One of the standout features of the Apple II was its open architecture, which allowed users to expand and enhance the computer's functionality. This design enabled hundreds of third-party hardware and software developers to contribute to its ecosystem, resulting in an array of peripherals, including printers, modems, and storage devices. The Apple II utilized a MOS Technology 6502 microprocessor running at a clock speed of 1 MHz. Initially equipped with 4 KB of RAM, the machine could be expanded to 48 KB, accommodating more complex applications and programs.

The Apple II was also notable for its colorful graphics. It was one of the first computers to support color display, offering a 6-color palette with a resolution of 280x192 pixels in 16 colors when using its Color Graphics Card. This feature significantly enhanced the visual appeal of games and educational software developed for the platform, making computing more accessible and entertaining for various audiences.

Apple's commitment to user experience was evident in the design of the machine. It featured an integrated keyboard and a plastic case, which was both durable and visually appealing. The self-contained design included drive bays for floppy disk drives, allowing for quicker data access than traditional tape drives. It also supported audio output, enabling sound effects and music, a novelty at the time.

The introduction of the Apple DOS operating system further underscored the machine's capabilities. DOS streamlined file management and made it easier for users to navigate and manage their data. The combination of hardware and software positioned the Apple II as an educational tool and a gaming platform, fostering a vibrant software ecosystem.

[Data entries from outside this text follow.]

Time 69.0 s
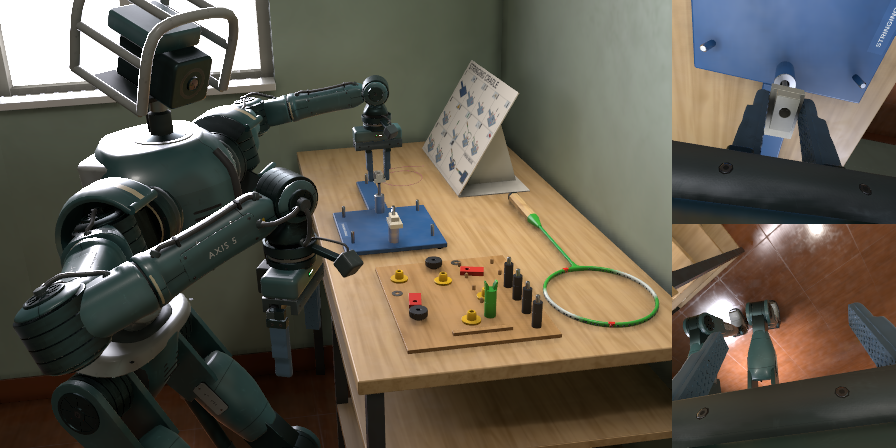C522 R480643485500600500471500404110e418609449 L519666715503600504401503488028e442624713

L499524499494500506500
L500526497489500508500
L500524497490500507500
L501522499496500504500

The Apple II family continued to evolve, with variations like the Apple II+, IIe, and IIgs being introduced over the years. These iterations brought enhancements in memory, processing power, and graphics capabilities. The legacy of the Apple II endures, not only as a foundational product in personal computing but also as a symbol of innovation that paved the way for future advancements in technology. Its impact is still felt today, as it inspired countless developers and shaped the trajectory of the computer industry.